Il s’agit donc d’une étude au cas par cas, ne tenant pas compte, uniquement, de la nature du projet. On est, ici, en pleine gestion « libérale » favorisant nettement l’instauration des Partenariats Publics-Privés (PPP).

● Concernant les subventions : Elles prennent deux formes :

– Des subventions globales non affectées : « octroyées annuellement aux collectivités locales, selon une formule basée sur des critères qui tiennent compte de la population, du potentiel fiscal de chaque collectivité locale », dont le calcul des modalités d’octroi sont fixés, conjointement, par les ministres des Finances et celui de l’Lntérieur, avec les effets mentionnés plus haut.

– Des subventions affectés : « octroyées aux collectivités locales et destinées à couvrir la totalité des coûts d’exécution du programme spécifique de réhabilitation des quartiers populaires et au financement des autres projets prioritaires nationaux ou spécifiques » autorisées conjointement par les ministres des Finances et de l’Intérieur.

En outre, le décret de 2014 prévoit une autre obligation pour les collectivités locales afin qu’elles puissent jouir des subventions de l’Etat : une bonne gestion des deniers publics. Celle-ci fera l’objet d’une évaluation annuelle, publiée chaque année, et servira d’appui à l’ajustement des montants des subventions à venir.
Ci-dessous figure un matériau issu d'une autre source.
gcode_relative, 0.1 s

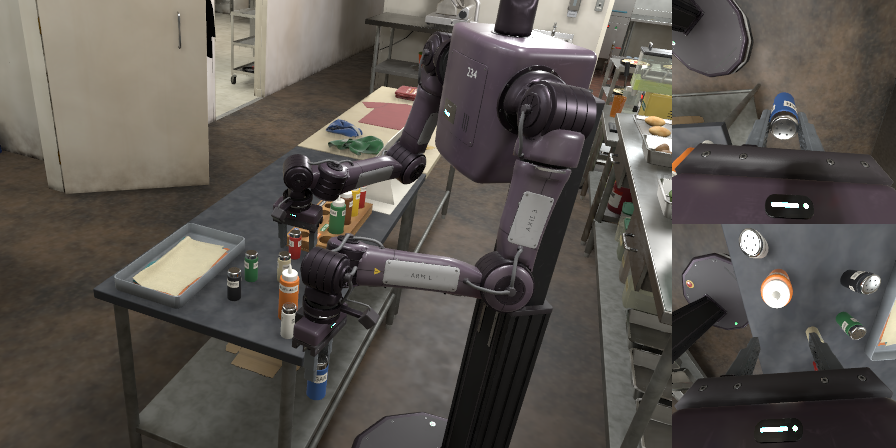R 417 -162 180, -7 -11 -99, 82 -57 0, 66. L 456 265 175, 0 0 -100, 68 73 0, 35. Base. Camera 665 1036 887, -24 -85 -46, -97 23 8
L’article 12 du décret prévoit que « Le transfert des subventions affectées est subordonné à l’état d’avancement dans la préparation du projet présenté au financement ». L’état d’avancement du projet devra être vérifié par la CPSCL en fonction des conditions que vont prévoir les ministres des Finances et de l’Intérieur.

Le Décret n° 2014-3505 du 30 septembre 2014, fixant les conditions d’attribution des prêts et d’octroi des subventions par la CPSCL, répond exactement aux aspirations établies par la Banque Mondiale dans son rapport. Si la Caisse perd quasiment toute sa souveraineté et tout son pouvoir discrétionnaire, le ministère des Finances et de l’Intérieur semblent, eux, les grands gagnants dans la gestion budgétaire des collectivités locales.

Enfin, et c’est là tout l’objet de ce décret inspiré par la Banque Mondiale, le barème d’octroi des subventions et des prêts disparait. En se débarrassant d’une logique de distribution rigide, la Banque Mondiale ouvre la voie d’une décentralisation encore plus inégalitaire. Ainsi, en axant les subventions affectées sur la population et le potentiel fiscal, tout en ôtant les barrières de distribution rigides aux autres collectivités, le gouvernement tunisien va asphyxier encore plus les petites communes en ouvrant une voie royale à l’instauration de partenariats publics-privés dans des zones non encore efficacement exploitées.

En suivant les recommandations de la Banque Mondiale, et en signant l’accord de prêt avec la BIRD, le gouvernement Jomaa, à travers son ministre de l’Economie et des Finances, Hakim Ben Hammouda, n’a pas seulement mis les collectivités locales les moins développées au ban du développement, il a surtout, consciemment, laissé l’opportunité à certaines entreprises étrangères de piller le pays.